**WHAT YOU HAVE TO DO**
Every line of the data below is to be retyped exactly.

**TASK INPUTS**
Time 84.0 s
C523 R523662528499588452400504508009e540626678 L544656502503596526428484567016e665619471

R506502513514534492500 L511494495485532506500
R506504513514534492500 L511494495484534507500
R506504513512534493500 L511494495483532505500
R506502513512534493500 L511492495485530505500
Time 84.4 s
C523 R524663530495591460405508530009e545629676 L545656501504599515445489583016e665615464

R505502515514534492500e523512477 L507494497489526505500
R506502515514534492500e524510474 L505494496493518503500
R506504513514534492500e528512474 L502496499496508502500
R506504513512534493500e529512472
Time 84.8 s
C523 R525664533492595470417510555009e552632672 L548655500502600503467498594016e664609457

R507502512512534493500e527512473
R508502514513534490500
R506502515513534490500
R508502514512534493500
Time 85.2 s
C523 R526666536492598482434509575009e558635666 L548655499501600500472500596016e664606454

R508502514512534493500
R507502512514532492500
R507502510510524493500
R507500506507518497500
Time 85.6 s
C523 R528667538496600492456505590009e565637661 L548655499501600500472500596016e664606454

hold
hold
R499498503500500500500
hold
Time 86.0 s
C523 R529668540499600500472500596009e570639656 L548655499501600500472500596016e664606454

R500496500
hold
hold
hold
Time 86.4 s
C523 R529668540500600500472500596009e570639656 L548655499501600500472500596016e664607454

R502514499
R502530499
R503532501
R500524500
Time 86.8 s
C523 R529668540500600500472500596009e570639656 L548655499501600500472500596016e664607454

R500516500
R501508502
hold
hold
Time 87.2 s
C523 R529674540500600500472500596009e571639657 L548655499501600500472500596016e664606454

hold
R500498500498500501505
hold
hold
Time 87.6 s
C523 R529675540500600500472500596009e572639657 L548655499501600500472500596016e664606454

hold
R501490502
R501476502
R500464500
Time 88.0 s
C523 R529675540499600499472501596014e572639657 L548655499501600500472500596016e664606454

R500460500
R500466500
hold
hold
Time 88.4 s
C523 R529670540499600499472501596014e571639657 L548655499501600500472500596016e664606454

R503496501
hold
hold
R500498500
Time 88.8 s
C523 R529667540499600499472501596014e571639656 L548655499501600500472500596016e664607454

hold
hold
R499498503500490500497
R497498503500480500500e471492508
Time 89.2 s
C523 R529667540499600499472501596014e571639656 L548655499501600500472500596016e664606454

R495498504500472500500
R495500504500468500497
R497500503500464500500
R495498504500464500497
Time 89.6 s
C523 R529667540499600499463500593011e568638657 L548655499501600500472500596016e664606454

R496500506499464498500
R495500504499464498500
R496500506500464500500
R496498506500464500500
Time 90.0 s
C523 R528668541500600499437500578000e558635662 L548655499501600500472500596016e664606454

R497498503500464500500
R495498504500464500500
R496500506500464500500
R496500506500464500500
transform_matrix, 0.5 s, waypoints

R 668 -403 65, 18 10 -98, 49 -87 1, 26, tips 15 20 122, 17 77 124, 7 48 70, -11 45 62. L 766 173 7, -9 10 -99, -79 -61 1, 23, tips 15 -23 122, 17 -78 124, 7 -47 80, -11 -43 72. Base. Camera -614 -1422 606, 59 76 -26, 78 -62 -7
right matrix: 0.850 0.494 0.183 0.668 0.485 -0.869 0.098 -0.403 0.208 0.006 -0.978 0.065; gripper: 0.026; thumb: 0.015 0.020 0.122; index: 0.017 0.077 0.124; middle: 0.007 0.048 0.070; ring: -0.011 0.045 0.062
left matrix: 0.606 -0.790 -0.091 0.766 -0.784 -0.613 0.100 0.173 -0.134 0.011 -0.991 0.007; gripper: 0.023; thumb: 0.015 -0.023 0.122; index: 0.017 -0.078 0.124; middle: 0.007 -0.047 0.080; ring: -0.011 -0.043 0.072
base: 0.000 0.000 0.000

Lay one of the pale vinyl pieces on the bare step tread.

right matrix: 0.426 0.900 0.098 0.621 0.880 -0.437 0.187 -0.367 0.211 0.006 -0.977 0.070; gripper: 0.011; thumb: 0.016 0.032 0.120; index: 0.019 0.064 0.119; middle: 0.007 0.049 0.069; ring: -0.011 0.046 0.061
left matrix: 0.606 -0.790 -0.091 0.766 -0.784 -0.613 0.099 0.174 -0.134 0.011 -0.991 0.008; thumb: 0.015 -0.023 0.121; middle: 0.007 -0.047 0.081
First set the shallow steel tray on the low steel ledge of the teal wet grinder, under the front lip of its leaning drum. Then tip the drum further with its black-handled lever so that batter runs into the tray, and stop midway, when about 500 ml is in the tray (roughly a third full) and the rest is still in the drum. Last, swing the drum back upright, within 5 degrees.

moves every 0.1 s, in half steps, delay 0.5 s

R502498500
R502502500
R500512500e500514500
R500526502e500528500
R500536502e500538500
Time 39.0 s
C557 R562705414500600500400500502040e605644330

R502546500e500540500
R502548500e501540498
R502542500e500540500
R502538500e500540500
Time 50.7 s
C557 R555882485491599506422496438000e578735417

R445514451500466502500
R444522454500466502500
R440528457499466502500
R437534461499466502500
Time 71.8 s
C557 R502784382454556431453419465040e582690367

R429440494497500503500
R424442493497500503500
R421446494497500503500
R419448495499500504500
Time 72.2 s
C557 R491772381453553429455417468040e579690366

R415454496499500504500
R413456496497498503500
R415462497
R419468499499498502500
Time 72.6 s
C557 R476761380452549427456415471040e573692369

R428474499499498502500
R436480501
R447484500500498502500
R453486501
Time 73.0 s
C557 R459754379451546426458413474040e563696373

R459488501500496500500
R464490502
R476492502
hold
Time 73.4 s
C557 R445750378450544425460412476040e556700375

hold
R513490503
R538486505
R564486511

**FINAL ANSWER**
Time 84.0 s
C523 R523662528499588452400504508009e540626678 L544656502503596526428484567016e665619471

R506502513514534492500 L511494495485532506500
R506504513514534492500 L511494495484534507500
R506504513512534493500 L511494495483532505500
R506502513512534493500 L511492495485530505500
Time 84.4 s
C523 R524663530495591460405508530009e545629676 L545656501504599515445489583016e665615464

R505502515514534492500e523512477 L507494497489526505500
R506502515514534492500e524510474 L505494496493518503500
R506504513514534492500e528512474 L502496499496508502500
R506504513512534493500e529512472
Time 84.8 s
C523 R525664533492595470417510555009e552632672 L548655500502600503467498594016e664609457

R507502512512534493500e527512473
R508502514513534490500
R506502515513534490500
R508502514512534493500
Time 85.2 s
C523 R526666536492598482434509575009e558635666 L548655499501600500472500596016e664606454

R508502514512534493500
R507502512514532492500
R507502510510524493500
R507500506507518497500
Time 85.6 s
C523 R528667538496600492456505590009e565637661 L548655499501600500472500596016e664606454

hold
hold
R499498503500500500500
hold
Time 86.0 s
C523 R529668540499600500472500596009e570639656 L548655499501600500472500596016e664606454

R500496500
hold
hold
hold
Time 86.4 s
C523 R529668540500600500472500596009e570639656 L548655499501600500472500596016e664607454

R502514499
R502530499
R503532501
R500524500
Time 86.8 s
C523 R529668540500600500472500596009e570639656 L548655499501600500472500596016e664607454

R500516500
R501508502
hold
hold
Time 87.2 s
C523 R529674540500600500472500596009e571639657 L548655499501600500472500596016e664606454

hold
R500498500498500501505
hold
hold
Time 87.6 s
C523 R529675540500600500472500596009e572639657 L548655499501600500472500596016e664606454

hold
R501490502
R501476502
R500464500
Time 88.0 s
C523 R529675540499600499472501596014e572639657 L548655499501600500472500596016e664606454

R500460500
R500466500
hold
hold
Time 88.4 s
C523 R529670540499600499472501596014e571639657 L548655499501600500472500596016e664606454

R503496501
hold
hold
R500498500
Time 88.8 s
C523 R529667540499600499472501596014e571639656 L548655499501600500472500596016e664607454

hold
hold
R499498503500490500497
R497498503500480500500e471492508
Time 89.2 s
C523 R529667540499600499472501596014e571639656 L548655499501600500472500596016e664606454

R495498504500472500500
R495500504500468500497
R497500503500464500500
R495498504500464500497
Time 89.6 s
C523 R529667540499600499463500593011e568638657 L548655499501600500472500596016e664606454

R496500506499464498500
R495500504499464498500
R496500506500464500500
R496498506500464500500
Time 90.0 s
C523 R528668541500600499437500578000e558635662 L548655499501600500472500596016e664606454

R497498503500464500500
R495498504500464500500
R496500506500464500500
R496500506500464500500
transform_matrix, 0.5 s, waypoints

R 668 -403 65, 18 10 -98, 49 -87 1, 26, tips 15 20 122, 17 77 124, 7 48 70, -11 45 62. L 766 173 7, -9 10 -99, -79 -61 1, 23, tips 15 -23 122, 17 -78 124, 7 -47 80, -11 -43 72. Base. Camera -614 -1422 606, 59 76 -26, 78 -62 -7
right matrix: 0.850 0.494 0.183 0.668 0.485 -0.869 0.098 -0.403 0.208 0.006 -0.978 0.065; gripper: 0.026; thumb: 0.015 0.020 0.122; index: 0.017 0.077 0.124; middle: 0.007 0.048 0.070; ring: -0.011 0.045 0.062
left matrix: 0.606 -0.790 -0.091 0.766 -0.784 -0.613 0.100 0.173 -0.134 0.011 -0.991 0.007; gripper: 0.023; thumb: 0.015 -0.023 0.122; index: 0.017 -0.078 0.124; middle: 0.007 -0.047 0.080; ring: -0.011 -0.043 0.072
base: 0.000 0.000 0.000

Lay one of the pale vinyl pieces on the bare step tread.

right matrix: 0.426 0.900 0.098 0.621 0.880 -0.437 0.187 -0.367 0.211 0.006 -0.977 0.070; gripper: 0.011; thumb: 0.016 0.032 0.120; index: 0.019 0.064 0.119; middle: 0.007 0.049 0.069; ring: -0.011 0.046 0.061
left matrix: 0.606 -0.790 -0.091 0.766 -0.784 -0.613 0.099 0.174 -0.134 0.011 -0.991 0.008; thumb: 0.015 -0.023 0.121; middle: 0.007 -0.047 0.081
First set the shallow steel tray on the low steel ledge of the teal wet grinder, under the front lip of its leaning drum. Then tip the drum further with its black-handled lever so that batter runs into the tray, and stop midway, when about 500 ml is in the tray (roughly a third full) and the rest is still in the drum. Last, swing the drum back upright, within 5 degrees.

moves every 0.1 s, in half steps, delay 0.5 s

R502498500
R502502500
R500512500e500514500
R500526502e500528500
R500536502e500538500
Time 39.0 s
C557 R562705414500600500400500502040e605644330

R502546500e500540500
R502548500e501540498
R502542500e500540500
R502538500e500540500
Time 50.7 s
C557 R555882485491599506422496438000e578735417

R445514451500466502500
R444522454500466502500
R440528457499466502500
R437534461499466502500
Time 71.8 s
C557 R502784382454556431453419465040e582690367

R429440494497500503500
R424442493497500503500
R421446494497500503500
R419448495499500504500
Time 72.2 s
C557 R491772381453553429455417468040e579690366

R415454496499500504500
R413456496497498503500
R415462497
R419468499499498502500
Time 72.6 s
C557 R476761380452549427456415471040e573692369

R428474499499498502500
R436480501
R447484500500498502500
R453486501
Time 73.0 s
C557 R459754379451546426458413474040e563696373

R459488501500496500500
R464490502
R476492502
hold
Time 73.4 s
C557 R445750378450544425460412476040e556700375

hold
R513490503
R538486505
R564486511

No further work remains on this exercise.